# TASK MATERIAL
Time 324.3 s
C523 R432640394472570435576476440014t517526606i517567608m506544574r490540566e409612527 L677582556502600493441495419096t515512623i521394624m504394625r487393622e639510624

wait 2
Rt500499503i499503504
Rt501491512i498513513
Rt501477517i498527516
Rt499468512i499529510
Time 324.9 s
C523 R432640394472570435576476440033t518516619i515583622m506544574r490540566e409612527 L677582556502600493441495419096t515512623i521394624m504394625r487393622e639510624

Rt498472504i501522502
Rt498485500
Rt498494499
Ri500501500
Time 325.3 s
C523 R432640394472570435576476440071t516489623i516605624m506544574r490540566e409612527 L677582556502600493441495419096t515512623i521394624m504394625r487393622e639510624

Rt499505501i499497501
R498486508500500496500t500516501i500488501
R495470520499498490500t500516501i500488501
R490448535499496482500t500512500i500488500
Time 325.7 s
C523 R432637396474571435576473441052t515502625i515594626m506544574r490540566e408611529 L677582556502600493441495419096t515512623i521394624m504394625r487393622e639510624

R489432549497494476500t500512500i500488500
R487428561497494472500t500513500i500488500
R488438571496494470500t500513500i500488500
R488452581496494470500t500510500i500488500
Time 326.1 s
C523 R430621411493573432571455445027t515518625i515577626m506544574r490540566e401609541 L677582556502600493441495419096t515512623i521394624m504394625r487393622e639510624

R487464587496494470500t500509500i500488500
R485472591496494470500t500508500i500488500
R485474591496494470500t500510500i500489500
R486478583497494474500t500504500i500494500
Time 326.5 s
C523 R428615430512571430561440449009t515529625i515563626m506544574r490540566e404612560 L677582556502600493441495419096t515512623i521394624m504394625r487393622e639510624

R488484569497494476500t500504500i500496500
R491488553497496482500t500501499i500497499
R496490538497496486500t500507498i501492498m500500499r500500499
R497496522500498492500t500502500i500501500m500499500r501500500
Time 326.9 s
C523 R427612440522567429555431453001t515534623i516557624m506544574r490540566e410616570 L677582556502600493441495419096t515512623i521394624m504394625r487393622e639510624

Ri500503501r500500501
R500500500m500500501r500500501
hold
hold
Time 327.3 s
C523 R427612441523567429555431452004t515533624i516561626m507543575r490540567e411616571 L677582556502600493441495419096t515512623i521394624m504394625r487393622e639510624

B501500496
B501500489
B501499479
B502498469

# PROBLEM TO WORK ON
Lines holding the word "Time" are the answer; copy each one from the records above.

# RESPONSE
Time 324.3 s
Time 324.9 s
Time 325.3 s
Time 325.7 s
Time 326.1 s
Time 326.5 s
Time 326.9 s
Time 327.3 s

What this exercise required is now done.